I started working through Silverman's Arithmetic of Elliptic Curves. For some reason it looks like the first problem in the first chapter is the hardest problem in the whole chapter or I'm completely missing something. The Problem statement is the following:
Characterize the values of $A,B$ for which the variety $Y^2Z+AXYZ+BYZ^2=X^3$ is singular over an algebraically closed field.
This should be a fairly trivial problem, but I can't seem to get a "nice" answer. First, I want to look for singular points in the set $Z\neq 0$. Dehomogenizing, we get
$$Y^2+AXY+BY=X^3$$
To compute singular points, we get the following system:
$$\left\{\begin{array}{l} Y^2+AXY+BY=X^3\\ AY=3X^2\\ 2Y+AX+B=0 \end{array} \right.$$
I can solve for $Y$ in the last equation, which gives
$$Y = -\frac{AX+B}{2}$$
Plugging this in to the rest of the system gives
$$\left\{\begin{array}{l} B^2+2ABX+X^2(A^2+4X)=0\\ 6X^2-A(B+AX)=0 \end{array} \right.$$
Now I'm not really sure what to do, since I would need to show that only for specific values of $A,B$ is this system consistent. For example if $B=0$, then $A$ can be anything, since we can choose $X=0$ However, if $B\neq 0$, I'm clueless. I've tried other approaches for eliminating variables, but for each method I seem to get stuck with something ugly.

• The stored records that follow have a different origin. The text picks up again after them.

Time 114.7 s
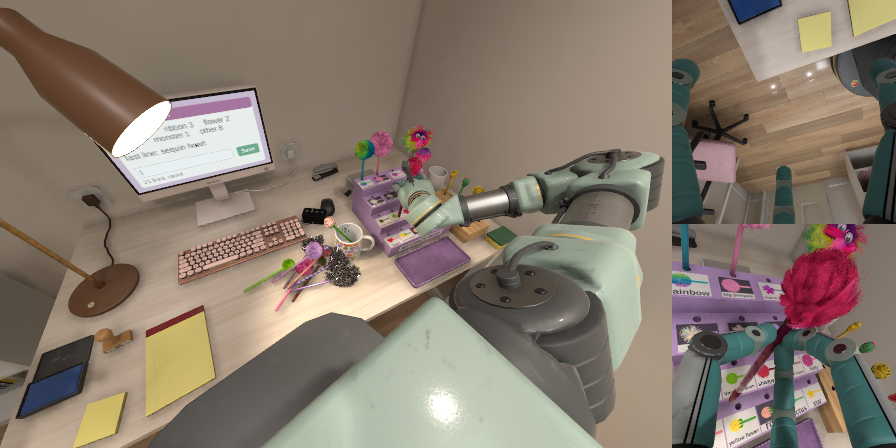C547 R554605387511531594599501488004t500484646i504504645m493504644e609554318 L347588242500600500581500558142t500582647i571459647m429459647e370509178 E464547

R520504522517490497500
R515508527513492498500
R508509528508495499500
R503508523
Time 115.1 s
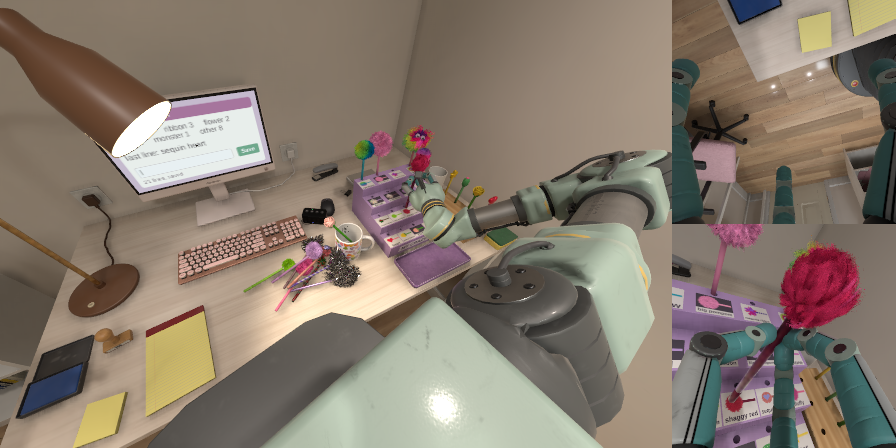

OK, I actually managed to solve this, so instead of deleting the question, here's the answer. It's easy to see that if $A=0$, then $X=0$, so that in that case, the first equation gives $Y^2+BY=0$ and the third gives $2Y+B=0$. The only solution to this is $Y=0=B$. On the other hand, if $B=0$, then $A$ can be anything and we still have a singular point. So let's assume $B\neq 0$, which implies $A\neq 0$.
From the middle system set $Y=3X^2/A$. Substituting and simplifying to the other two, we get
$$\left\{ \begin{array}{l} 3AB+2A^2X+9X^2=0\\ AB+A^2X+6X^2=0 \end{array} \right. $$
Multiply the first equation by $2$ and and subtract $3$ times the second. This gives
$$\left\{ \begin{array}{l} 3AB+A^2X=0\\ AB+A^2X+6X^2=0 \end{array} \right. $$
Now subtract the first equation from the second and divide the first equation by the common factor $A$, which gives
$$\left\{ \begin{array}{l} 3B+AX=0\\ -2AB+6X^2=0 \end{array} \right. $$
From the first equation, we get $X=-3B/A$. Plugging in to the second equation, we get
$$-2AB+6\frac{9B^2}{A}=0$$
This can be equivalently written as
$$B(A^3-27B)=0$$
This analysis holds assuming that $B\neq 0$. However, $B=0$ as a choice also gave a singular variety and it's included in the solution set to the above equation.
I assume that this is an example of what is called a moduli space? I.e. that the set of parameters that parametrize a property is a variety by itself?